The question the dashboard can’t answer
Look at whatever engineering metrics you’re currently tracking. For each one, ask: what decision would I make differently if this number were 20% better or worse? If the answer is “I’d evaluate someone’s performance differently,” the next question is whether you’re actually measuring what you want to optimize for, or just what’s available.

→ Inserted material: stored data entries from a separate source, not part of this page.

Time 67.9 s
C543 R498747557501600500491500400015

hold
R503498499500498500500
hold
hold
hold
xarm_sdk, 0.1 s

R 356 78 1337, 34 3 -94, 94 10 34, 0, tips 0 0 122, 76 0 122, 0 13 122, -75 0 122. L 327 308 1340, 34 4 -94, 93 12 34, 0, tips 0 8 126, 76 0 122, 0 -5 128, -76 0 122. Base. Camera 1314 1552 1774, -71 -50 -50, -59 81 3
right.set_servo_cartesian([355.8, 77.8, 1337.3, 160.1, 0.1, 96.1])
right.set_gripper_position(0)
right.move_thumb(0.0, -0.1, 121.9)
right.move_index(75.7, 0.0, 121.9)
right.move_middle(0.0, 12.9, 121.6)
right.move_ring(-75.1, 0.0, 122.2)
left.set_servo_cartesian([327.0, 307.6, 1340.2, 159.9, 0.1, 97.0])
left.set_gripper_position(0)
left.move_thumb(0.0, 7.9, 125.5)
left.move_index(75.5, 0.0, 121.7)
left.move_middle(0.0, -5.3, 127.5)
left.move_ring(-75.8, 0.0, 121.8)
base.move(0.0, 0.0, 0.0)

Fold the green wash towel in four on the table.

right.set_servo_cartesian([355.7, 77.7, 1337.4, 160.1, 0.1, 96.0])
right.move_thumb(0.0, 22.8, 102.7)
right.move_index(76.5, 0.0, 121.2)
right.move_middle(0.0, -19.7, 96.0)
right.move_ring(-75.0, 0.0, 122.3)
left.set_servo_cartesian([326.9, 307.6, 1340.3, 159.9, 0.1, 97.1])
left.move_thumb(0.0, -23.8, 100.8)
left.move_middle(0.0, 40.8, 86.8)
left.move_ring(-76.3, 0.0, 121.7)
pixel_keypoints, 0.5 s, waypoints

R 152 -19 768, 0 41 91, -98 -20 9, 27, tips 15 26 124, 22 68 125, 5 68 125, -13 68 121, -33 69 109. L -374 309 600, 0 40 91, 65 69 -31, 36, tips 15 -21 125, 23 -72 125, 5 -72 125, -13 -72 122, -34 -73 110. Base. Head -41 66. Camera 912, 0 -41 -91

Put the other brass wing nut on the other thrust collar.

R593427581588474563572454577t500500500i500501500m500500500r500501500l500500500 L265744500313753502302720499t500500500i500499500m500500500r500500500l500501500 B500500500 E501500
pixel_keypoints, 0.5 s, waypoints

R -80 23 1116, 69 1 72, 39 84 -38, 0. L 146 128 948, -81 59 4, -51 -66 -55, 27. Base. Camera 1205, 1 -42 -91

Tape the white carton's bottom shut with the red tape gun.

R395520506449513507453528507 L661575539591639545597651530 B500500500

Nguyen ends The Score with the question the title comes from: is this the game you really want to be playing? Most engineering organizations never ask it. The dashboard is there. The numbers are green or red. The sprint review happens. Nobody stops to ask whether the game itself is worth playing.
Measuring the wrong things precisely is worse than not measuring. It gives you the confidence of data without the benefit of insight. The metric becomes the goal. The goal becomes the metric. The original purpose, building something that matters, gets quietly replaced. And everyone in the room is looking at the dashboard, wondering why the product still isn’t getting better.